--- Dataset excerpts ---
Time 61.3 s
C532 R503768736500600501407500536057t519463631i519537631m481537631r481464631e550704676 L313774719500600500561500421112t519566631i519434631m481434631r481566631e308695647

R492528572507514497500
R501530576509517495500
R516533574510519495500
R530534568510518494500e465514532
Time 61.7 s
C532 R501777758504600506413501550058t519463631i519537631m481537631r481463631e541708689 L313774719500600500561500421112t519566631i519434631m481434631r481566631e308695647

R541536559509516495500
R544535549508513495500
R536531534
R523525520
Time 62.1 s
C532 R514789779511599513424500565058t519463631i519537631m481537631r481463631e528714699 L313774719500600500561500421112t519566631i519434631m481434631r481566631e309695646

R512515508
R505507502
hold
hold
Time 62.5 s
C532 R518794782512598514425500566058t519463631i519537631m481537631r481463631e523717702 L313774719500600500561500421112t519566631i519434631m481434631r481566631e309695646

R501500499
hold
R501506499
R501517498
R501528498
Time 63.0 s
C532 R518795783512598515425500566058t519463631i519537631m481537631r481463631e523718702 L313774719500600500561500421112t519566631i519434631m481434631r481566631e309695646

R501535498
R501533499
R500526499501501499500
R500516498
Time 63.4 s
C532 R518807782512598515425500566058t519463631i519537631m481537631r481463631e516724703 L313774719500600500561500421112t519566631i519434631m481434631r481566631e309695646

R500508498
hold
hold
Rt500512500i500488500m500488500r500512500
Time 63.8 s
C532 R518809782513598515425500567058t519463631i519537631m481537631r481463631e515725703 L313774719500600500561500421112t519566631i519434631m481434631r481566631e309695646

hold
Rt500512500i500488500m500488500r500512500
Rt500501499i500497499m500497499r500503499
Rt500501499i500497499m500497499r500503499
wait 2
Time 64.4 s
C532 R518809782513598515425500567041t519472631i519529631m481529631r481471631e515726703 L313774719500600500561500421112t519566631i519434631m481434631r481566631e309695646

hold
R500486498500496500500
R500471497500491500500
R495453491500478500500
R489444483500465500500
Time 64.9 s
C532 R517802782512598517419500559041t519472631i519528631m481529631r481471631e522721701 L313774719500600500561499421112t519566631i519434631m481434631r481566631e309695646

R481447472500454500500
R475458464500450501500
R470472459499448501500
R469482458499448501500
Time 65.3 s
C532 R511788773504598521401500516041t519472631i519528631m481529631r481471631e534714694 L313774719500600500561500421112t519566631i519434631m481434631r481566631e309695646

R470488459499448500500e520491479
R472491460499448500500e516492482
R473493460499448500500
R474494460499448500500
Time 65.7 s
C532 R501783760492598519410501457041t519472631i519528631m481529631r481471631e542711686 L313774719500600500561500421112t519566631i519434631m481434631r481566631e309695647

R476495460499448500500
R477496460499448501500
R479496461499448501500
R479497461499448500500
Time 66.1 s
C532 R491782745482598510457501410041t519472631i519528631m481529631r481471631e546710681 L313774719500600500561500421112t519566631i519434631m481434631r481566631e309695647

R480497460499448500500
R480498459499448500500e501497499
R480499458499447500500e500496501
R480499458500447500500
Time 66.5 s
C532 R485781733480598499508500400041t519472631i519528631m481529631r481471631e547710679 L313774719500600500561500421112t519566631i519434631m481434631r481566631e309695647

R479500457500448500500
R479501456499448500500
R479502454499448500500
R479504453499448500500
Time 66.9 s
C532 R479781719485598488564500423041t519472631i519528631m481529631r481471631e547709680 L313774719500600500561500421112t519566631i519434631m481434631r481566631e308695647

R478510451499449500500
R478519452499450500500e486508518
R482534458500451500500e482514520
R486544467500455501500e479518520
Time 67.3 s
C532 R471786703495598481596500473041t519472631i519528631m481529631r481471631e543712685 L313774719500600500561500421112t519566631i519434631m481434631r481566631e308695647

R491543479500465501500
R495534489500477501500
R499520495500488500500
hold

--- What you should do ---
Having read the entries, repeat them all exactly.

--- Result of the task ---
Time 61.3 s
C532 R503768736500600501407500536057t519463631i519537631m481537631r481464631e550704676 L313774719500600500561500421112t519566631i519434631m481434631r481566631e308695647

R492528572507514497500
R501530576509517495500
R516533574510519495500
R530534568510518494500e465514532
Time 61.7 s
C532 R501777758504600506413501550058t519463631i519537631m481537631r481463631e541708689 L313774719500600500561500421112t519566631i519434631m481434631r481566631e308695647

R541536559509516495500
R544535549508513495500
R536531534
R523525520
Time 62.1 s
C532 R514789779511599513424500565058t519463631i519537631m481537631r481463631e528714699 L313774719500600500561500421112t519566631i519434631m481434631r481566631e309695646

R512515508
R505507502
hold
hold
Time 62.5 s
C532 R518794782512598514425500566058t519463631i519537631m481537631r481463631e523717702 L313774719500600500561500421112t519566631i519434631m481434631r481566631e309695646

R501500499
hold
R501506499
R501517498
R501528498
Time 63.0 s
C532 R518795783512598515425500566058t519463631i519537631m481537631r481463631e523718702 L313774719500600500561500421112t519566631i519434631m481434631r481566631e309695646

R501535498
R501533499
R500526499501501499500
R500516498
Time 63.4 s
C532 R518807782512598515425500566058t519463631i519537631m481537631r481463631e516724703 L313774719500600500561500421112t519566631i519434631m481434631r481566631e309695646

R500508498
hold
hold
Rt500512500i500488500m500488500r500512500
Time 63.8 s
C532 R518809782513598515425500567058t519463631i519537631m481537631r481463631e515725703 L313774719500600500561500421112t519566631i519434631m481434631r481566631e309695646

hold
Rt500512500i500488500m500488500r500512500
Rt500501499i500497499m500497499r500503499
Rt500501499i500497499m500497499r500503499
wait 2
Time 64.4 s
C532 R518809782513598515425500567041t519472631i519529631m481529631r481471631e515726703 L313774719500600500561500421112t519566631i519434631m481434631r481566631e309695646

hold
R500486498500496500500
R500471497500491500500
R495453491500478500500
R489444483500465500500
Time 64.9 s
C532 R517802782512598517419500559041t519472631i519528631m481529631r481471631e522721701 L313774719500600500561499421112t519566631i519434631m481434631r481566631e309695646

R481447472500454500500
R475458464500450501500
R470472459499448501500
R469482458499448501500
Time 65.3 s
C532 R511788773504598521401500516041t519472631i519528631m481529631r481471631e534714694 L313774719500600500561500421112t519566631i519434631m481434631r481566631e309695646

R470488459499448500500e520491479
R472491460499448500500e516492482
R473493460499448500500
R474494460499448500500
Time 65.7 s
C532 R501783760492598519410501457041t519472631i519528631m481529631r481471631e542711686 L313774719500600500561500421112t519566631i519434631m481434631r481566631e309695647

R476495460499448500500
R477496460499448501500
R479496461499448501500
R479497461499448500500
Time 66.1 s
C532 R491782745482598510457501410041t519472631i519528631m481529631r481471631e546710681 L313774719500600500561500421112t519566631i519434631m481434631r481566631e309695647

R480497460499448500500
R480498459499448500500e501497499
R480499458499447500500e500496501
R480499458500447500500
Time 66.5 s
C532 R485781733480598499508500400041t519472631i519528631m481529631r481471631e547710679 L313774719500600500561500421112t519566631i519434631m481434631r481566631e309695647

R479500457500448500500
R479501456499448500500
R479502454499448500500
R479504453499448500500
Time 66.9 s
C532 R479781719485598488564500423041t519472631i519528631m481529631r481471631e547709680 L313774719500600500561500421112t519566631i519434631m481434631r481566631e308695647

R478510451499449500500
R478519452499450500500e486508518
R482534458500451500500e482514520
R486544467500455501500e479518520
Time 67.3 s
C532 R471786703495598481596500473041t519472631i519528631m481529631r481471631e543712685 L313774719500600500561500421112t519566631i519434631m481434631r481566631e308695647

R491543479500465501500
R495534489500477501500
R499520495500488500500
hold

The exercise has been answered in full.